Manley believes Canada is subject to the same risks and opportunities found in the global economy in transitioning to a low-carbon future. 

CPP Investments holds $52 billion in real estate assets as of March 31 and the report underscores this high-emitting sector is significantly exposed to climate change risks.

"The Canadian context highlights the importance of understanding that what is required is not just an energy transition, but a whole economy transition," Manley said. "This includes jobs in high- and low-carbon sectors, important opportunities in grey and green sectors, and requires the consideration and preservation of important environmental systems, among other things." 

Green pricing premium and 'grey discount'

The emergence of a green pricing premium has ramifications for the corporate sector because it demonstrates to companies there is a volume and price benefit to decarbonization. 

In comments made to Reuters last week, Manley explained the green premium ultimately gives way to what he termed the "grey discount."

"A premium for green alternatives today is likely to translate into a grey discount over time – a signal that should act as a warning bell for investors not yet integrating sustainability factors into their investment life cycle," Manley explained. "For companies unable or unwilling to decarbonize relative to their peers, we foresee the emergence of a grey discount to a greening benchmark."

He suggested there is a long-term risk that oil and gas producers which fail to invest in green energy production, "will see customers switch suppliers or demand a discount in order to meet their decarbonization requirements" and customers in energy markets "will start to discriminate in favour of lower-carbon alternatives."

Establishing reliable global standards

CPP Investments also supports establishing consistent global standards related to the disclosure and collection of accurate emissions and related data.

"Consistent, standardized global data and disclosures are important for investors to evaluate and assess the potential impacts of sustainability-related issues on a company’s performance," Manley said. "We are actively (pushing for) the development of high-quality data that helps support price discovery and capital formation and facilitates efficient capital markets.

"As long-term investors, we value consistent, standardized global data and disclosures to allow us to evaluate and assess the potential impacts of sustainability-related issues on companies’ performance.

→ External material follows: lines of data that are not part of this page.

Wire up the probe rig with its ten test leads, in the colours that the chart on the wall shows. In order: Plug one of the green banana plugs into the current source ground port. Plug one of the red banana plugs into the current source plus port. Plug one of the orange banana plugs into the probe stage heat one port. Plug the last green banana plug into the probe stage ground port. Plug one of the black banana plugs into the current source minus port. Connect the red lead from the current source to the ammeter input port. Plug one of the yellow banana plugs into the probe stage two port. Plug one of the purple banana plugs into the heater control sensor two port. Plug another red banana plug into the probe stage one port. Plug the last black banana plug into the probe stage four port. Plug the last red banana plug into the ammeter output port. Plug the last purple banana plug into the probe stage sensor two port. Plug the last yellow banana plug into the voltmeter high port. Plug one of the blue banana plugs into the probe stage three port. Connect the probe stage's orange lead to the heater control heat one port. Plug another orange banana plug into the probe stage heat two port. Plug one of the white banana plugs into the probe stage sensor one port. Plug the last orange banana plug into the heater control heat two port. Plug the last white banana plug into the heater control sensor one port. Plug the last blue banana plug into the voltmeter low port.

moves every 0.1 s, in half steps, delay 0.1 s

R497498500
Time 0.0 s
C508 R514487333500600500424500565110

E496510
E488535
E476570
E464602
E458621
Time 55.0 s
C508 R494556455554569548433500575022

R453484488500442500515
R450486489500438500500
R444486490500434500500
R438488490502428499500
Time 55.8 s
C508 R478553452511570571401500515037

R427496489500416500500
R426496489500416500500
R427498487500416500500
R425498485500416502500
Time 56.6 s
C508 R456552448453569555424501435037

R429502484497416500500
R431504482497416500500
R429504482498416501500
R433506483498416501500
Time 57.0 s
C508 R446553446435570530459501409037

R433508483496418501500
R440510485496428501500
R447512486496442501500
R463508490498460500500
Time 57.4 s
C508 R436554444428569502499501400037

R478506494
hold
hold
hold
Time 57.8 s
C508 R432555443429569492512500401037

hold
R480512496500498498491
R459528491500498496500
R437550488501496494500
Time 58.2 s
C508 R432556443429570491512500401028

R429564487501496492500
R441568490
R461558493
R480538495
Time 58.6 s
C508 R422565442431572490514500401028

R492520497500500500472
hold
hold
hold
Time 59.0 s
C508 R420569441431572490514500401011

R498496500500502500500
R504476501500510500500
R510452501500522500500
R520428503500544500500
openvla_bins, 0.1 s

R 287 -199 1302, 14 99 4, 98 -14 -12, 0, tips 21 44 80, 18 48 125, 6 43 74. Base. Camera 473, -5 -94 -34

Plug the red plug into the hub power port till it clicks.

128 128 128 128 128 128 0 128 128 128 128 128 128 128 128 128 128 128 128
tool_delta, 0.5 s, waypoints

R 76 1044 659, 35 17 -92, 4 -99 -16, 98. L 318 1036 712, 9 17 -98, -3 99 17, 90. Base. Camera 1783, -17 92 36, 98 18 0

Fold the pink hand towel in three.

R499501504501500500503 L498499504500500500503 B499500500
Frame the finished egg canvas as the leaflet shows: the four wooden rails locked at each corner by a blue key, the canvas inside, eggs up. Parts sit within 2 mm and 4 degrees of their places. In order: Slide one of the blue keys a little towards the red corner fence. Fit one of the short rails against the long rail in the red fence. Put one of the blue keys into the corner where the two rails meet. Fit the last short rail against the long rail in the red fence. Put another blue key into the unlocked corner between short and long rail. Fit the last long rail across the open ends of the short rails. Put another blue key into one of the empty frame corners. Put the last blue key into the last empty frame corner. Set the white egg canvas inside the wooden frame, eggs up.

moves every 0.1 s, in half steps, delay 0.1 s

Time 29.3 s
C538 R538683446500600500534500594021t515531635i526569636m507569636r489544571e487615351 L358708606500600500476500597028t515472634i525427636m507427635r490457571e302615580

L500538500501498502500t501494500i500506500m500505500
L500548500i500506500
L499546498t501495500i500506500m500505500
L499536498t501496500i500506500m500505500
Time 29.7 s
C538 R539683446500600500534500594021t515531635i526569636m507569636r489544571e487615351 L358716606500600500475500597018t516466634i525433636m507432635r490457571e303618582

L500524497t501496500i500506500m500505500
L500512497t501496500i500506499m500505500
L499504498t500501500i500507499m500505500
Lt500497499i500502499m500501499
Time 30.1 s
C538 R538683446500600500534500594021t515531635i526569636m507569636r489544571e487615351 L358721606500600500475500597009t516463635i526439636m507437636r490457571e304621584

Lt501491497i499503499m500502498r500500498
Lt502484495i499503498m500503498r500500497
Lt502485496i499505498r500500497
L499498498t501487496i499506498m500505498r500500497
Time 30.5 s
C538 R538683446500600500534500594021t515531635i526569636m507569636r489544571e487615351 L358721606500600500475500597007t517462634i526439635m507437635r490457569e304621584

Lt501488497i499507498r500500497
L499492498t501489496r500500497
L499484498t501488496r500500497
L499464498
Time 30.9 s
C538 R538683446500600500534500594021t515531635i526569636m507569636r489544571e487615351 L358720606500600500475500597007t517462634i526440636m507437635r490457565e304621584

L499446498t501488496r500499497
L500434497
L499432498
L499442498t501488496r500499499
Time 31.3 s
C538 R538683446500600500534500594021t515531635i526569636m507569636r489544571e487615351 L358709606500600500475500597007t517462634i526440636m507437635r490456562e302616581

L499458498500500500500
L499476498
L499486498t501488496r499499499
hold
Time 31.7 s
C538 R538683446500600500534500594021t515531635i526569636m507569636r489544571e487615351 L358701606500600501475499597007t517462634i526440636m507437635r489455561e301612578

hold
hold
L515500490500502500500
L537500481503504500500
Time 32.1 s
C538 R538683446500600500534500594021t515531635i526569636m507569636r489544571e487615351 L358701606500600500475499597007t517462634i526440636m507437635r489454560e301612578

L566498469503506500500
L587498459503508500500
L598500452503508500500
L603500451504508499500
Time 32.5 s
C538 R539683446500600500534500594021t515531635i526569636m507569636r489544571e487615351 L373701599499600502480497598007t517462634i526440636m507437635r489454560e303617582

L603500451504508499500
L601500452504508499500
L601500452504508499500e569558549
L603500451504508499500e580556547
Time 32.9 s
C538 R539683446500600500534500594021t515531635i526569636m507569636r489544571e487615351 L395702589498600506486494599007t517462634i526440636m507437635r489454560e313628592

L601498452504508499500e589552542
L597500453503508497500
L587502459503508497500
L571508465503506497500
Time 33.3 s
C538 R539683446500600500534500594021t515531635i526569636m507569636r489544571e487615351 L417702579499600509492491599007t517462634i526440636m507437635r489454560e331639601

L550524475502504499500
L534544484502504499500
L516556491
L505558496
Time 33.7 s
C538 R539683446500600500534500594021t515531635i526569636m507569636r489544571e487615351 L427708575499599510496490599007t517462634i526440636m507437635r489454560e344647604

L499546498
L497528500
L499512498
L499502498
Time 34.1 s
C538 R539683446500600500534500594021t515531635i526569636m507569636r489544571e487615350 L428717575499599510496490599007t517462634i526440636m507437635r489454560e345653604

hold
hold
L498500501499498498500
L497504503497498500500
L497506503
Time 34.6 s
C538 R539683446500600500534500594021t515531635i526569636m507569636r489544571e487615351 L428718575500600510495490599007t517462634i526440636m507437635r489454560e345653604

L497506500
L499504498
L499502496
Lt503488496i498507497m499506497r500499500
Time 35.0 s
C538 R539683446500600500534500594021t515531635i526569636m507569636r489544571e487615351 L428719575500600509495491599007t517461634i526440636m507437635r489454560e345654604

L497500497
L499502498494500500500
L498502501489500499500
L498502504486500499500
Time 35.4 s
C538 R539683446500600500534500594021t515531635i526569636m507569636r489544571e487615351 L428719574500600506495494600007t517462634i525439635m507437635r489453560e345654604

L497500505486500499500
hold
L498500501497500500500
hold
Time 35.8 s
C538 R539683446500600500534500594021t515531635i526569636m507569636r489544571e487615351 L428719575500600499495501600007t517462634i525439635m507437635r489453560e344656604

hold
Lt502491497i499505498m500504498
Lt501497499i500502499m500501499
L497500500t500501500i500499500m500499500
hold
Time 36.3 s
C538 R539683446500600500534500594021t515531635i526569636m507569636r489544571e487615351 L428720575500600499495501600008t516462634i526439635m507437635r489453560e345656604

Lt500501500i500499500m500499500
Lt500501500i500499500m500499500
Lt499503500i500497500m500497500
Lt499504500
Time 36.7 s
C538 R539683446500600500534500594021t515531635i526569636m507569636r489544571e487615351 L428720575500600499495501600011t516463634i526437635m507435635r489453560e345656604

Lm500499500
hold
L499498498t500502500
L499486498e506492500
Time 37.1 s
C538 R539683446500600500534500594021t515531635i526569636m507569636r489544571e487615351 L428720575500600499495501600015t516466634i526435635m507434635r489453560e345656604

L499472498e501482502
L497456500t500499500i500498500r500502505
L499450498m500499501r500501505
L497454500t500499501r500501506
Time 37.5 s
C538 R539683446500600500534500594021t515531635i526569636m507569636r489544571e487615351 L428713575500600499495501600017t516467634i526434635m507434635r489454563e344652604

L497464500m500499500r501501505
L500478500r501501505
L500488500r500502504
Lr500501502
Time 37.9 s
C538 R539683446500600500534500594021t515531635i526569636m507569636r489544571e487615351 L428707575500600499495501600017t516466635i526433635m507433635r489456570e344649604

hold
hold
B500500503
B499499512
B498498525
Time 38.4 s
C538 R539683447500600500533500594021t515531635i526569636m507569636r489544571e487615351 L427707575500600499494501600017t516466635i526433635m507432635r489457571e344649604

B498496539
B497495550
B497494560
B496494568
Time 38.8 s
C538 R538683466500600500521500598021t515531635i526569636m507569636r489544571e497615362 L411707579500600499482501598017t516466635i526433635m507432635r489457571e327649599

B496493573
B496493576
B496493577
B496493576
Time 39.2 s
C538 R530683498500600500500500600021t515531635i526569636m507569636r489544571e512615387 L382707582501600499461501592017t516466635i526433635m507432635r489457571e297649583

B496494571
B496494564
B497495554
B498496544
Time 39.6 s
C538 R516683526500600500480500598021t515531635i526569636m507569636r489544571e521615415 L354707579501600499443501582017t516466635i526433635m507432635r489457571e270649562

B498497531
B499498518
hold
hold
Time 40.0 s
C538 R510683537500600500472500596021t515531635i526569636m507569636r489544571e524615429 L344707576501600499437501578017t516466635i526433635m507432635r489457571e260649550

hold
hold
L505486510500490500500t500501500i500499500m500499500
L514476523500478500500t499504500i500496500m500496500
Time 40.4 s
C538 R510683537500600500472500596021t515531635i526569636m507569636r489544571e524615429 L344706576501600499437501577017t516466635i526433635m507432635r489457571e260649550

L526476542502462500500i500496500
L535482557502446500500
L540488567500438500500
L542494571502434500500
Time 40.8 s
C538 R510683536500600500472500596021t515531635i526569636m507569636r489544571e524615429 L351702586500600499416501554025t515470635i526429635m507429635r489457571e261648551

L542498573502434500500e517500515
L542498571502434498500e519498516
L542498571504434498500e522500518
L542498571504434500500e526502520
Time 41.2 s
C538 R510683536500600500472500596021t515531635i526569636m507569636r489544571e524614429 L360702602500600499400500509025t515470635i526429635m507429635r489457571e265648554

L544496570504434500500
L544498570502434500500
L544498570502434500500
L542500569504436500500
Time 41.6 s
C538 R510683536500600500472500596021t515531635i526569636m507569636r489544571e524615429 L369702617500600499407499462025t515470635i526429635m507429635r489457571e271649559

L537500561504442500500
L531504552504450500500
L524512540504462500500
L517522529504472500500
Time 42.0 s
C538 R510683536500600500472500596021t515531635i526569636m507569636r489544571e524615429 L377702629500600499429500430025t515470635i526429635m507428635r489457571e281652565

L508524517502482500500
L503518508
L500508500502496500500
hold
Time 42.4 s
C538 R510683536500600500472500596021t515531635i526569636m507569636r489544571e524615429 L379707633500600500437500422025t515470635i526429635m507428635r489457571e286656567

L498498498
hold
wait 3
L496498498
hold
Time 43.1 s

Importantly, we see equivalent value in directors having access to the same disclosures to support their oversight of management."

CPP supports adoption of ISSB standards 

CPP supports full alignment with the International Sustainability Standard Board's IFRS S1 and S2 disclosure standards that went into effect this June.  

The introduction of this global baseline standard will likely solve the problem of competing scopes that have long complicated corporate sustainability reporting and the accuracy of ESG data.

"ISSB alignment will ultimately provide issuers with the best access to global capital," Manley said. "While we view full alignment and full adoption as the desired end state, we recognize some regulators may decide to provide reliefs, rather than carve-outs, as they adopt these standards reflecting the realities of their own markets."

Sustainable investing a critical component of CPP Investments' strategy

Pursuant to CPP's mandate to maximize its return on investment while minimizing risk, the fund is obliged to consider a vast array of factors that impact its responsibility to effectively manage Canadian taxpayers' money and meet its financial obligations.

"In order for CPP Investments to deliver on our mandate within a macro environment that is quickly evolving with respect to sustainability, we need to be agile and evolve our approach when these factors change or accelerate," Manley said. 

"Our approach to sustainable investing and climate change is . . . focused on looking for opportunities to actively support the decarbonization of the whole economy, beyond just the energy sector. This effort also includes actively monitoring the factors that will play a role in achieving a low-carbon economy, namely, government commitments, corporate and consumer activity, market infrastructure and technology."